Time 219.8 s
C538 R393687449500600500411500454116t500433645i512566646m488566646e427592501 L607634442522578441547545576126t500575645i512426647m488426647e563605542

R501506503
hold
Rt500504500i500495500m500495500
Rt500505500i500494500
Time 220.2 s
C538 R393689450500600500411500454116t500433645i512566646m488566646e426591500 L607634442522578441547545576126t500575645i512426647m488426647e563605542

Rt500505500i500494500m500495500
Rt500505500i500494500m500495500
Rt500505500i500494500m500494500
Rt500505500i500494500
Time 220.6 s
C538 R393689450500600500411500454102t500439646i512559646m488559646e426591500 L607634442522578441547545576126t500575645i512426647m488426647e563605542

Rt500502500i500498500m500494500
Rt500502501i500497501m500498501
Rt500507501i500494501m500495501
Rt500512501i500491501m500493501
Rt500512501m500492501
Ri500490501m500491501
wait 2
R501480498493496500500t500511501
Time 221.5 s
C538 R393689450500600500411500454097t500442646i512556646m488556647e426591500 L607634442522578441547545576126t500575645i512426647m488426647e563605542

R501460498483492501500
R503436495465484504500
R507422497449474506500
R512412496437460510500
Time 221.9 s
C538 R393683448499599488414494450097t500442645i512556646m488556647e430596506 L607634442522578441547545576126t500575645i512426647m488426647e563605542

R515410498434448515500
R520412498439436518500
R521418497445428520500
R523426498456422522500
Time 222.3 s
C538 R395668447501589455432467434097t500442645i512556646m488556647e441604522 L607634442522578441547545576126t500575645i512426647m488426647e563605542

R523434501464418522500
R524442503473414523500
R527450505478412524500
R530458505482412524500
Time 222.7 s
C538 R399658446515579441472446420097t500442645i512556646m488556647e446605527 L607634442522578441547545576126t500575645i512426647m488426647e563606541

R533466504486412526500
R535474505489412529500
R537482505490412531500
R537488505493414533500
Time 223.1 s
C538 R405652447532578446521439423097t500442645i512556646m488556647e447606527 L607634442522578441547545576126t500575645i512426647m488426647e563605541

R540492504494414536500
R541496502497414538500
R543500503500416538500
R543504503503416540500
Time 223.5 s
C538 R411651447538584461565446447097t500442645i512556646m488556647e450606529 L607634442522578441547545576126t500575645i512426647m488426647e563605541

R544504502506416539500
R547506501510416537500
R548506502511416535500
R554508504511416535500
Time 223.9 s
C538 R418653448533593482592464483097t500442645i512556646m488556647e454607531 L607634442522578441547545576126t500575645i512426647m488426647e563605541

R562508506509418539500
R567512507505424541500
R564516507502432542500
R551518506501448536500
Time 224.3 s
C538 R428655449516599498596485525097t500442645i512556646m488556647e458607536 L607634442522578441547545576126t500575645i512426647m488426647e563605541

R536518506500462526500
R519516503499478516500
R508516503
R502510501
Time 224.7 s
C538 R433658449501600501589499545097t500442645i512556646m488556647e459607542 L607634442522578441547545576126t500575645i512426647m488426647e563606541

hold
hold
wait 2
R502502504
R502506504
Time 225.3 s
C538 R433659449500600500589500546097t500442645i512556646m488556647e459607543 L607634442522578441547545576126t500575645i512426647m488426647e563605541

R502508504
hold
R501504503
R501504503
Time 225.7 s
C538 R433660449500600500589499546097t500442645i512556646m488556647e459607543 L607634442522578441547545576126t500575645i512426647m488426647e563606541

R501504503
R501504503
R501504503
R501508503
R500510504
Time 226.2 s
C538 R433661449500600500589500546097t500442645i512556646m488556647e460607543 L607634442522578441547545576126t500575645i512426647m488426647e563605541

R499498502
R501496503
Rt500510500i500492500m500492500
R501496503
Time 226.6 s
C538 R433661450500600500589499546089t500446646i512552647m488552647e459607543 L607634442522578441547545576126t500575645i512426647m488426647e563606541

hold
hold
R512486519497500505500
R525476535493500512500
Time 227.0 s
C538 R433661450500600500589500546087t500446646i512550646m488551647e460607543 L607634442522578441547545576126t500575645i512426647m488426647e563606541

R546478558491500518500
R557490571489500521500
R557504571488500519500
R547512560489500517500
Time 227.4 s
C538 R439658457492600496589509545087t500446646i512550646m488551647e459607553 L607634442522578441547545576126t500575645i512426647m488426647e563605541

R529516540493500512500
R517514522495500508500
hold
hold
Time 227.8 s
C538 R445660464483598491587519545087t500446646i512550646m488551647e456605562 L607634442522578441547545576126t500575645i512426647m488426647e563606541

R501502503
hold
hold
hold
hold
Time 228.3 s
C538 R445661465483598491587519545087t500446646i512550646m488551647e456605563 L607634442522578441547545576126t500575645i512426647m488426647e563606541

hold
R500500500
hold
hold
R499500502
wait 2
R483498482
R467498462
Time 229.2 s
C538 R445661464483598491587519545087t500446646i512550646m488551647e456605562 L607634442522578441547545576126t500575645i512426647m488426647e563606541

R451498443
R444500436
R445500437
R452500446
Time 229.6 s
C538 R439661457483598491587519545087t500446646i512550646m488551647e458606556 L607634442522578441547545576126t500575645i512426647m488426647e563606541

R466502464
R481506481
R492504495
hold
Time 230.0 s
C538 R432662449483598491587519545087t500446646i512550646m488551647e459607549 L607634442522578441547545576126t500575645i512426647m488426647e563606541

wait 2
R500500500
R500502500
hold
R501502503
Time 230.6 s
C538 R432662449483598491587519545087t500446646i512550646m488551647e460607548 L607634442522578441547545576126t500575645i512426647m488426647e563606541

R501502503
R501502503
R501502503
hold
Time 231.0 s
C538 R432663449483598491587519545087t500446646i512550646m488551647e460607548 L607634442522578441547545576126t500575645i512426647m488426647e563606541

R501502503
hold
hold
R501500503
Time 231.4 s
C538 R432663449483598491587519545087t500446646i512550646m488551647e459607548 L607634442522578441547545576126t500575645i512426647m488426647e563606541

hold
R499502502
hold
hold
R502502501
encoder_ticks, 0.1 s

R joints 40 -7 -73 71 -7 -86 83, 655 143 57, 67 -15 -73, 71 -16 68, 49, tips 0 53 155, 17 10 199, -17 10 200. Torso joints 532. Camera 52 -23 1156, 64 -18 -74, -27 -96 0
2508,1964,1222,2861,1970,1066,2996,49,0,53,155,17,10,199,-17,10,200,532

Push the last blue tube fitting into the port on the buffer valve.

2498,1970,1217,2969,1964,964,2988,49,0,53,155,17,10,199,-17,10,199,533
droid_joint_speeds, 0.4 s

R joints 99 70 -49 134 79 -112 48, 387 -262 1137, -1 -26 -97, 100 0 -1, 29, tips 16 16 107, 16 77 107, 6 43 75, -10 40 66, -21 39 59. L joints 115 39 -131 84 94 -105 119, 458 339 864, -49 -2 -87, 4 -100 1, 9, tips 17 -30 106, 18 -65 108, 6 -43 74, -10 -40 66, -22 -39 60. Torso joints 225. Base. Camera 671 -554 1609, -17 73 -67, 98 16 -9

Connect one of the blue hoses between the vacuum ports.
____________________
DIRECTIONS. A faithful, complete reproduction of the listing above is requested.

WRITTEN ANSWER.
Time 219.8 s
C538 R393687449500600500411500454116t500433645i512566646m488566646e427592501 L607634442522578441547545576126t500575645i512426647m488426647e563605542

R501506503
hold
Rt500504500i500495500m500495500
Rt500505500i500494500
Time 220.2 s
C538 R393689450500600500411500454116t500433645i512566646m488566646e426591500 L607634442522578441547545576126t500575645i512426647m488426647e563605542

Rt500505500i500494500m500495500
Rt500505500i500494500m500495500
Rt500505500i500494500m500494500
Rt500505500i500494500
Time 220.6 s
C538 R393689450500600500411500454102t500439646i512559646m488559646e426591500 L607634442522578441547545576126t500575645i512426647m488426647e563605542

Rt500502500i500498500m500494500
Rt500502501i500497501m500498501
Rt500507501i500494501m500495501
Rt500512501i500491501m500493501
Rt500512501m500492501
Ri500490501m500491501
wait 2
R501480498493496500500t500511501
Time 221.5 s
C538 R393689450500600500411500454097t500442646i512556646m488556647e426591500 L607634442522578441547545576126t500575645i512426647m488426647e563605542

R501460498483492501500
R503436495465484504500
R507422497449474506500
R512412496437460510500
Time 221.9 s
C538 R393683448499599488414494450097t500442645i512556646m488556647e430596506 L607634442522578441547545576126t500575645i512426647m488426647e563605542

R515410498434448515500
R520412498439436518500
R521418497445428520500
R523426498456422522500
Time 222.3 s
C538 R395668447501589455432467434097t500442645i512556646m488556647e441604522 L607634442522578441547545576126t500575645i512426647m488426647e563605542

R523434501464418522500
R524442503473414523500
R527450505478412524500
R530458505482412524500
Time 222.7 s
C538 R399658446515579441472446420097t500442645i512556646m488556647e446605527 L607634442522578441547545576126t500575645i512426647m488426647e563606541

R533466504486412526500
R535474505489412529500
R537482505490412531500
R537488505493414533500
Time 223.1 s
C538 R405652447532578446521439423097t500442645i512556646m488556647e447606527 L607634442522578441547545576126t500575645i512426647m488426647e563605541

R540492504494414536500
R541496502497414538500
R543500503500416538500
R543504503503416540500
Time 223.5 s
C538 R411651447538584461565446447097t500442645i512556646m488556647e450606529 L607634442522578441547545576126t500575645i512426647m488426647e563605541

R544504502506416539500
R547506501510416537500
R548506502511416535500
R554508504511416535500
Time 223.9 s
C538 R418653448533593482592464483097t500442645i512556646m488556647e454607531 L607634442522578441547545576126t500575645i512426647m488426647e563605541

R562508506509418539500
R567512507505424541500
R564516507502432542500
R551518506501448536500
Time 224.3 s
C538 R428655449516599498596485525097t500442645i512556646m488556647e458607536 L607634442522578441547545576126t500575645i512426647m488426647e563605541

R536518506500462526500
R519516503499478516500
R508516503
R502510501
Time 224.7 s
C538 R433658449501600501589499545097t500442645i512556646m488556647e459607542 L607634442522578441547545576126t500575645i512426647m488426647e563606541

hold
hold
wait 2
R502502504
R502506504
Time 225.3 s
C538 R433659449500600500589500546097t500442645i512556646m488556647e459607543 L607634442522578441547545576126t500575645i512426647m488426647e563605541

R502508504
hold
R501504503
R501504503
Time 225.7 s
C538 R433660449500600500589499546097t500442645i512556646m488556647e459607543 L607634442522578441547545576126t500575645i512426647m488426647e563606541

R501504503
R501504503
R501504503
R501508503
R500510504
Time 226.2 s
C538 R433661449500600500589500546097t500442645i512556646m488556647e460607543 L607634442522578441547545576126t500575645i512426647m488426647e563605541

R499498502
R501496503
Rt500510500i500492500m500492500
R501496503
Time 226.6 s
C538 R433661450500600500589499546089t500446646i512552647m488552647e459607543 L607634442522578441547545576126t500575645i512426647m488426647e563606541

hold
hold
R512486519497500505500
R525476535493500512500
Time 227.0 s
C538 R433661450500600500589500546087t500446646i512550646m488551647e460607543 L607634442522578441547545576126t500575645i512426647m488426647e563606541

R546478558491500518500
R557490571489500521500
R557504571488500519500
R547512560489500517500
Time 227.4 s
C538 R439658457492600496589509545087t500446646i512550646m488551647e459607553 L607634442522578441547545576126t500575645i512426647m488426647e563605541

R529516540493500512500
R517514522495500508500
hold
hold
Time 227.8 s
C538 R445660464483598491587519545087t500446646i512550646m488551647e456605562 L607634442522578441547545576126t500575645i512426647m488426647e563606541

R501502503
hold
hold
hold
hold
Time 228.3 s
C538 R445661465483598491587519545087t500446646i512550646m488551647e456605563 L607634442522578441547545576126t500575645i512426647m488426647e563606541

hold
R500500500
hold
hold
R499500502
wait 2
R483498482
R467498462
Time 229.2 s
C538 R445661464483598491587519545087t500446646i512550646m488551647e456605562 L607634442522578441547545576126t500575645i512426647m488426647e563606541

R451498443
R444500436
R445500437
R452500446
Time 229.6 s
C538 R439661457483598491587519545087t500446646i512550646m488551647e458606556 L607634442522578441547545576126t500575645i512426647m488426647e563606541

R466502464
R481506481
R492504495
hold
Time 230.0 s
C538 R432662449483598491587519545087t500446646i512550646m488551647e459607549 L607634442522578441547545576126t500575645i512426647m488426647e563606541

wait 2
R500500500
R500502500
hold
R501502503
Time 230.6 s
C538 R432662449483598491587519545087t500446646i512550646m488551647e460607548 L607634442522578441547545576126t500575645i512426647m488426647e563606541

R501502503
R501502503
R501502503
hold
Time 231.0 s
C538 R432663449483598491587519545087t500446646i512550646m488551647e460607548 L607634442522578441547545576126t500575645i512426647m488426647e563606541

R501502503
hold
hold
R501500503
Time 231.4 s
C538 R432663449483598491587519545087t500446646i512550646m488551647e459607548 L607634442522578441547545576126t500575645i512426647m488426647e563606541

hold
R499502502
hold
hold
R502502501
encoder_ticks, 0.1 s

R joints 40 -7 -73 71 -7 -86 83, 655 143 57, 67 -15 -73, 71 -16 68, 49, tips 0 53 155, 17 10 199, -17 10 200. Torso joints 532. Camera 52 -23 1156, 64 -18 -74, -27 -96 0
2508,1964,1222,2861,1970,1066,2996,49,0,53,155,17,10,199,-17,10,200,532

Push the last blue tube fitting into the port on the buffer valve.

2498,1970,1217,2969,1964,964,2988,49,0,53,155,17,10,199,-17,10,199,533
droid_joint_speeds, 0.4 s

R joints 99 70 -49 134 79 -112 48, 387 -262 1137, -1 -26 -97, 100 0 -1, 29, tips 16 16 107, 16 77 107, 6 43 75, -10 40 66, -21 39 59. L joints 115 39 -131 84 94 -105 119, 458 339 864, -49 -2 -87, 4 -100 1, 9, tips 17 -30 106, 18 -65 108, 6 -43 74, -10 -40 66, -22 -39 60. Torso joints 225. Base. Camera 671 -554 1609, -17 73 -67, 98 16 -9

Connect one of the blue hoses between the vacuum ports.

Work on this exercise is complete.